The major equity indexes closed mostly higher Monday, except for the Dow Jones Transportation, which posted a minor loss. All closed at or near their intraday highs resulting in no new technical events of import, leaving each in its near-term bullish uptrend, which, in our opinion, should continue to be respected.
The data is mostly neutral, with the exceptions of the McClellan 1-Day OB/OS Oscillators staying overbought and the % of S&P 500 stocks trading above their 50 DMAs implying the markets are a bit overextended currently. Also, instead of the SPX trading at a discount to ballpark fair value for the past several weeks, it is now trading at a premium. As such, we believe some consolidation of recent gains is becoming more likely with the potential for more advantageous entry points.
On the charts, all the major equity indexes, except for the DJT, closed higher yesterday with mixed NYSE and positive NASDAQ internals as all closed at or near their intraday highs.There were no technical events of import generated on the charts, leaving all in their respective near-term uptrends and above their 50 DMAs.

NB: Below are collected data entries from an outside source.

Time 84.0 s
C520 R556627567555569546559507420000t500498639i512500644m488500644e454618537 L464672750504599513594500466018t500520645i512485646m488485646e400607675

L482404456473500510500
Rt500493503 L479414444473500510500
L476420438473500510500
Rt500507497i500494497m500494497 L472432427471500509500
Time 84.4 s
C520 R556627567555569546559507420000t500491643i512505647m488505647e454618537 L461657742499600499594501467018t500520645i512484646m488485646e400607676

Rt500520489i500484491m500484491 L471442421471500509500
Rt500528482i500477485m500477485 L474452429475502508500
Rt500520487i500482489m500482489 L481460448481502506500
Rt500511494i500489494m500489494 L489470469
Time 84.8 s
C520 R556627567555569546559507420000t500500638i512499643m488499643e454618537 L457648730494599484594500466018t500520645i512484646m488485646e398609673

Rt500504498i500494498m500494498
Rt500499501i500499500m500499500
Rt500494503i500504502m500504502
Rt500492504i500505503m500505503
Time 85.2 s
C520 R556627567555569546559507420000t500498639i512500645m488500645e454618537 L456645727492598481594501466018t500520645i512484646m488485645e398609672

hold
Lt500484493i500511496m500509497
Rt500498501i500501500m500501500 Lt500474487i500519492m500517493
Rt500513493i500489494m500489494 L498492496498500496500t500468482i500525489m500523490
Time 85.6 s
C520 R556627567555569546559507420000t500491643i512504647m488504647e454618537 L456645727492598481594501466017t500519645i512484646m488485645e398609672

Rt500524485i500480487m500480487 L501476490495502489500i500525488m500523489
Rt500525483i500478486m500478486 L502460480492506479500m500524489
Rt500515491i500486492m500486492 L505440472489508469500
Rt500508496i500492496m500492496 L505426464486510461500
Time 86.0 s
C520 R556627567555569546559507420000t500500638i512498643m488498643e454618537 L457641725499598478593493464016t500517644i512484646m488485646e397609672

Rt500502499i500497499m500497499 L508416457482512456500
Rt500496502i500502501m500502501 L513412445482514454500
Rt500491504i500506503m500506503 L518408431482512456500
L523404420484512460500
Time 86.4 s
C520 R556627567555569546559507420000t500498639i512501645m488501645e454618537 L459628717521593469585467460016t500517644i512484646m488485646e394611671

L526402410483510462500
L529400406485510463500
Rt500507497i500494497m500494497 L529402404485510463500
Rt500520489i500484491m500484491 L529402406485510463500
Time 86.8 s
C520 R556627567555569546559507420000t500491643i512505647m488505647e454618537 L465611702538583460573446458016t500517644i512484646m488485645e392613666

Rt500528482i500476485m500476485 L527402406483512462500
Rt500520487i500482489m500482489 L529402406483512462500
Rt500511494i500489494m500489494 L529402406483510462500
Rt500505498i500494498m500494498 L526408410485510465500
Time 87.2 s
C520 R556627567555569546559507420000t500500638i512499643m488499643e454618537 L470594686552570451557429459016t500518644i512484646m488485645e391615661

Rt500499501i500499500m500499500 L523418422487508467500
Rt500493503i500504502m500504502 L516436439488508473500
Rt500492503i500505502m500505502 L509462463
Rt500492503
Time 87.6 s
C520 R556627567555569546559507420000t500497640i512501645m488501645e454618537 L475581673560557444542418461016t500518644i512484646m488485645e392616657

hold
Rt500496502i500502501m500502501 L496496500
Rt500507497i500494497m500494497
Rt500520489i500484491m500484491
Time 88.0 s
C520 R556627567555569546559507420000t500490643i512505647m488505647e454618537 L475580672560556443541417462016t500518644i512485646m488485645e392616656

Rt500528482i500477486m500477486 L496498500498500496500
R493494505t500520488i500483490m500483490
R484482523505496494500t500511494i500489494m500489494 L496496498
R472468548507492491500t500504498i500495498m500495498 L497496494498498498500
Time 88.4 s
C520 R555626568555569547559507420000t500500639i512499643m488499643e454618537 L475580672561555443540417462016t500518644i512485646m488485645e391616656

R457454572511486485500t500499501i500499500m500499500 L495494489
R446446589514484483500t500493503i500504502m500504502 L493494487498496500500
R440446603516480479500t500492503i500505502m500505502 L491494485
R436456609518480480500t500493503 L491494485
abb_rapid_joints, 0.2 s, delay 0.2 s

- Cumulative market breadth remains strong on the All Exchange, NYSE and NASDAQ as well.
- And while the stochastic levels remain overbought across the board, they have yet to register cautionary bearish crossover signals.
However, the data is casting a few cautionary shadows.
- The McClellan OB/OS Oscillators reman cautionary as all remain overbought, but less so than yesterday’s readings (All Exchange: +86.43 NYSE: +89.10 NASDAQ: +85.72). We remain of the opinion that they suggest some short-term caution is warranted.
- The % of SPX issues trading above their 50 DMAs (contrarian indicator) remains bearish territory at 91%. We reiterate, as a point of reference, it was around 13% at the June market lows.
- The Open Insider Buy/Sell Ratio rose to 39.7 and remains neutral.
- The detrended Rydex Ratio (contrarian indicator) ticked down to -0.41 and is neutral as well.
- This week’s AAII Bear/Bull Ratio (contrarian indicator) moderated further as the crowd became a bit less fearful at 1.28, staying on a bullish.
- The Investors Intelligence Bear/Bull Ratio (contrary indicator) also moderated with the number of bears dropping and bulls increasing at 27.8/44.4. Its 3-week moving average remains bullish at 83.79.
- The forward 12-month consensus earnings estimate from Bloomberg for the SPX as of yesterday morning was $233.05. As such, the valuation spread has widened with the SPX forward multiple at 18.4 and a premium to the “rule of 20” ballpark fair value at 17.2.
- The SPX forward earnings yield is 5.42%.
- The 10-year Treasury yield closed lower at 2.79% and still within its trading range with support at 2.72% and resistance at 2.91%.
In conclusion, the DJI is up over 4,000 points from its June low with the McClellan OB/OS cautionary as valuation has become, in our opinion, somewhat stretched. In our view, they suggest some patience should be exercised currently within the ongoing uptrends.